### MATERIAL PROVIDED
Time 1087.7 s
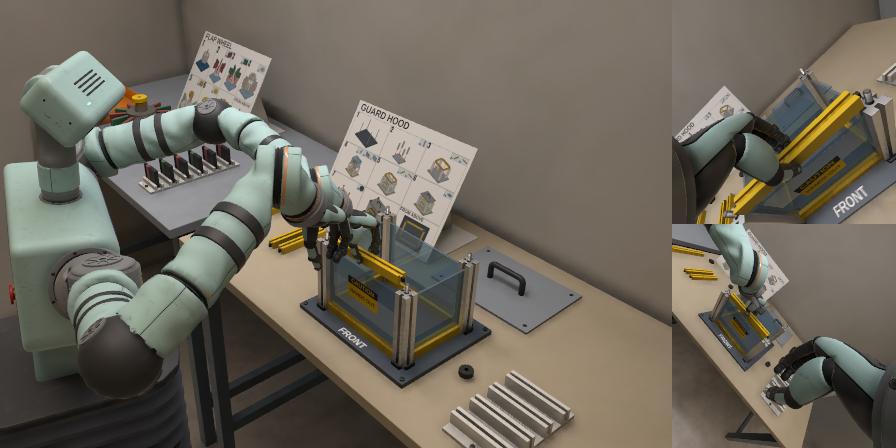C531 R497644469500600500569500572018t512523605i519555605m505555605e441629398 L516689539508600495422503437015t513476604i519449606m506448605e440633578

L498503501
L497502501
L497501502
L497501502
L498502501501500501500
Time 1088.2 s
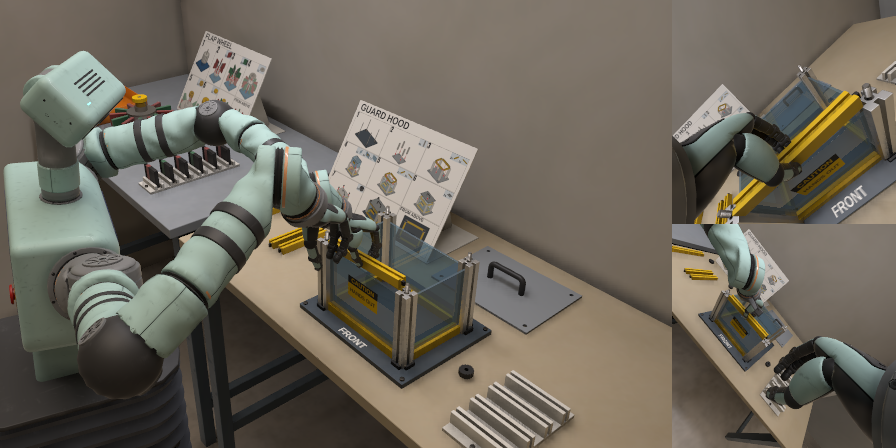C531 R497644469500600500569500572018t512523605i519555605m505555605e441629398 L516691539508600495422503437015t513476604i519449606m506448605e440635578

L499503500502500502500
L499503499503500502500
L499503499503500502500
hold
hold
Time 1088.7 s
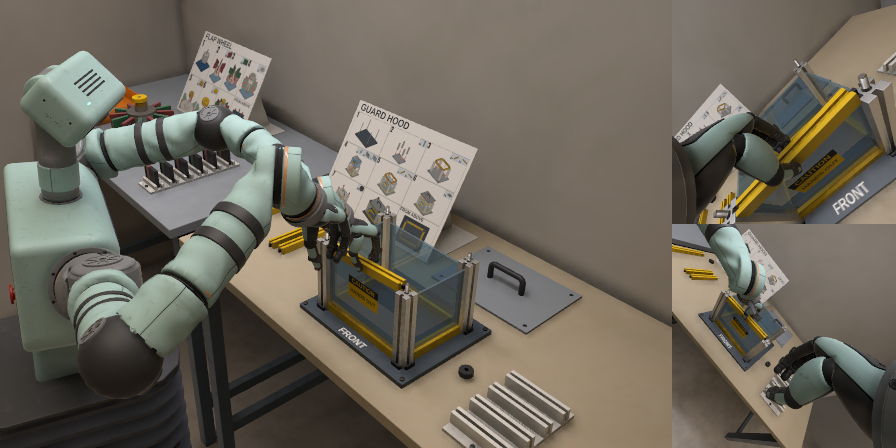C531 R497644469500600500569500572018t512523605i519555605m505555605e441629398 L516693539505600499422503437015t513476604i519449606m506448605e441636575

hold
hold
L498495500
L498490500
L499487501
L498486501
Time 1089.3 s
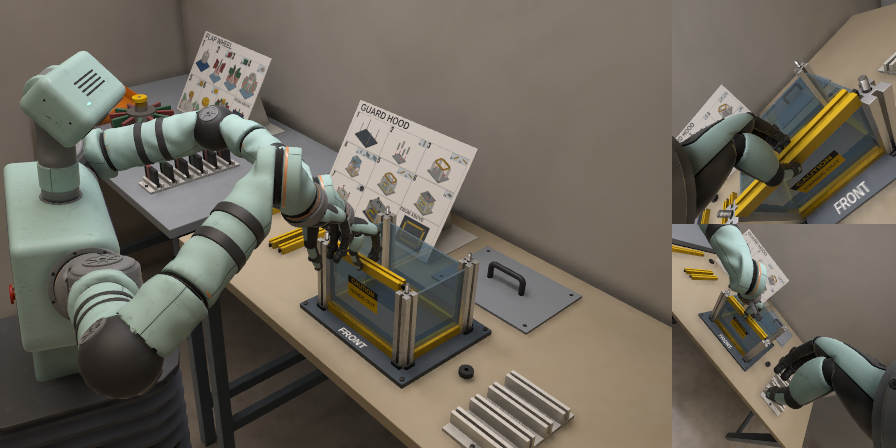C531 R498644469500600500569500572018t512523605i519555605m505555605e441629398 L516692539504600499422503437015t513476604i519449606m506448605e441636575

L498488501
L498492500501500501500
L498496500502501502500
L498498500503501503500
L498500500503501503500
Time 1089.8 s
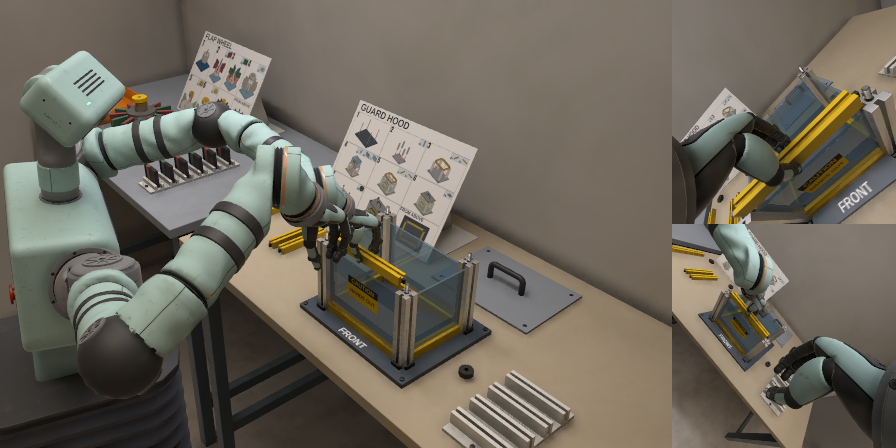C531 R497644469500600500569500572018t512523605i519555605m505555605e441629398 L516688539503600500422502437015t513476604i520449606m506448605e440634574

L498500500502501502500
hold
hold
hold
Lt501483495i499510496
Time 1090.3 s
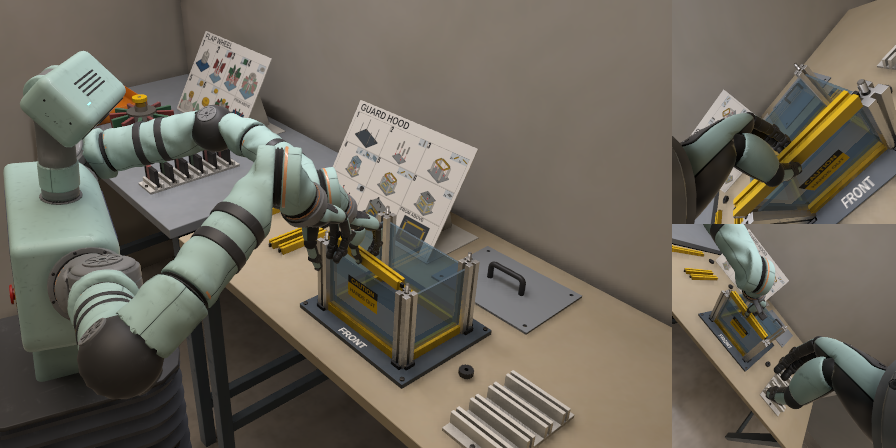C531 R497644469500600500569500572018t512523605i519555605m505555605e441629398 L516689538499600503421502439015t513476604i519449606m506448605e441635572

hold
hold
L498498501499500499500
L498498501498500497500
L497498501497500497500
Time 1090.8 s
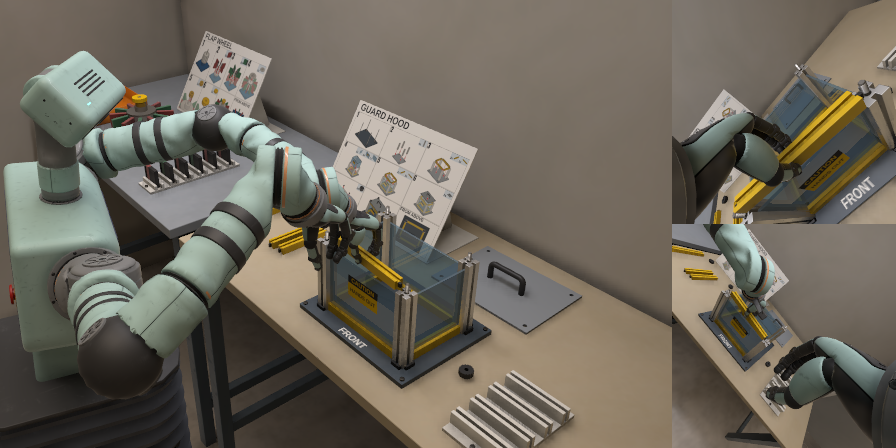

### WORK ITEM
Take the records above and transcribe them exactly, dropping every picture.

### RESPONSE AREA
Time 1087.7 s
C531 R497644469500600500569500572018t512523605i519555605m505555605e441629398 L516689539508600495422503437015t513476604i519449606m506448605e440633578

L498503501
L497502501
L497501502
L497501502
L498502501501500501500
Time 1088.2 s
C531 R497644469500600500569500572018t512523605i519555605m505555605e441629398 L516691539508600495422503437015t513476604i519449606m506448605e440635578

L499503500502500502500
L499503499503500502500
L499503499503500502500
hold
hold
Time 1088.7 s
C531 R497644469500600500569500572018t512523605i519555605m505555605e441629398 L516693539505600499422503437015t513476604i519449606m506448605e441636575

hold
hold
L498495500
L498490500
L499487501
L498486501
Time 1089.3 s
C531 R498644469500600500569500572018t512523605i519555605m505555605e441629398 L516692539504600499422503437015t513476604i519449606m506448605e441636575

L498488501
L498492500501500501500
L498496500502501502500
L498498500503501503500
L498500500503501503500
Time 1089.8 s
C531 R497644469500600500569500572018t512523605i519555605m505555605e441629398 L516688539503600500422502437015t513476604i520449606m506448605e440634574

L498500500502501502500
hold
hold
hold
Lt501483495i499510496
Time 1090.3 s
C531 R497644469500600500569500572018t512523605i519555605m505555605e441629398 L516689538499600503421502439015t513476604i519449606m506448605e441635572

hold
hold
L498498501499500499500
L498498501498500497500
L497498501497500497500
Time 1090.8 s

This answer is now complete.